Straphangers—and really everyone in the metropolitan area—ought to be outraged. The fare hikes and service cuts that were, at press time, set to become a harsh new reality for subway, bus and train riders are unconscionable. And the blame lies squarely with the State Senate, whose behavior over the past week has been downright embarrassing.
With the Metropolitan Transportation Authority facing a financial crisis, last year Gov. David Paterson appointed former MTA chair Richard Ravitch to come up with a new plan for avoiding the draconian fare hikes and service cuts that loomed in the absence of new funding. Everyone will feel the pain from a crumbling mass transit system, and so the Ravitch plan rightfully distributed the burden with a payroll tax, a modest fare hike and tolls on the historically free East and Harlem river bridges.
The governor and the Assembly have backed a slightly modified version of the Ravitch proposal. But the Senate has choked, offering a half-baked alternative using numbers that did not even add up. Now Senate Majority Leader Malcolm Smith has reportedly turned his focus to state budget negotiations, which have reached a new low in terms of transparency.
With no help from Albany in sight, the MTA is planning to move forward with painful service cuts and fare hikes—to $2.50 from $2 for a single ride, and to $103 from $81 for an unlimited monthly pass. The authority also appears poised to cut back on aspects of key infrastructure projects, like an extra bypass track for the Second Avenue subway, and may be forced to take additional steps if finances continue to worsen.
Toll opponents have complained that these fees unfairly burden businesses and working- and middle-class commuters who must drive into the city. But what is inexplicably left out of this argument is that these same groups are also hurt by painful fare hikes and service cuts, and that the long-term effects of failing to fund mass transit are widespread.
That a handful of Senate dissidents can obstruct a critical piece of legislation for the entire metropolitan area is reprehensible, and it shows that Smith, the Senate’s leader, is falling down on the job. If members of his own party won’t play ball, then Smith needs to find some Republicans who will. Make compromises, trade horses—basically, do what he was elected by both his constituents and conference to do: be a politician.

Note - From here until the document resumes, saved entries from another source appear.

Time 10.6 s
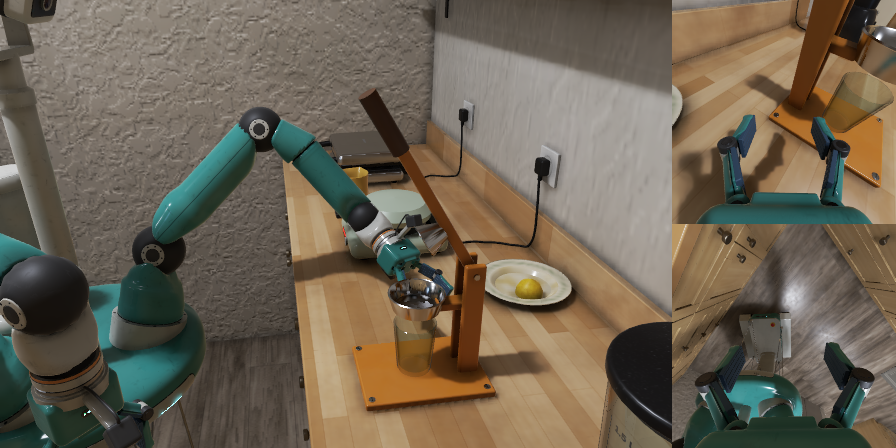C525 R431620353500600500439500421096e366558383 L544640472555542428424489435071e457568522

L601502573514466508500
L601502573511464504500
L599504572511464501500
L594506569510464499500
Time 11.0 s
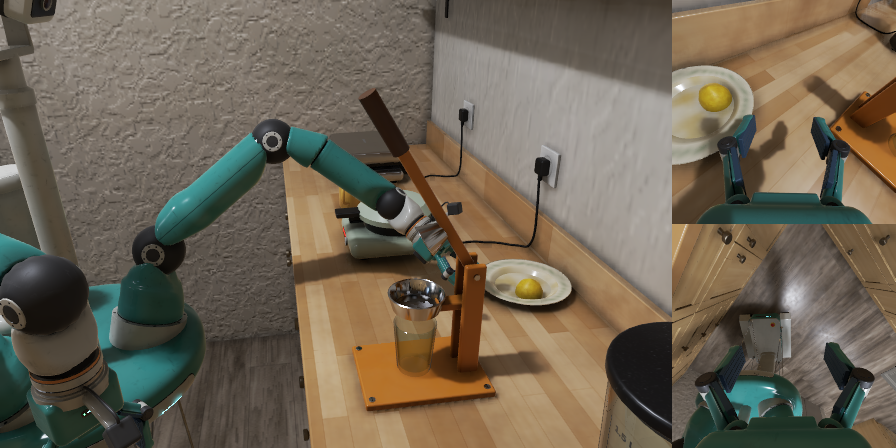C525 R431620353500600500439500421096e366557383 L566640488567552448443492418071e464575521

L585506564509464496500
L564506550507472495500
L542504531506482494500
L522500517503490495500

Without an affordable and reliable mass transit, New York City cannot support its businesses, cultural institutions, visitors and residents. Subways, buses and trains are the circulatory system that underlies this entire area’s economic viability.
During this period of unprecedented financial tumult, supporting mass transit is more critical than ever. If Smith can’t see that, then it’s time for the Senate to find a new leader who can.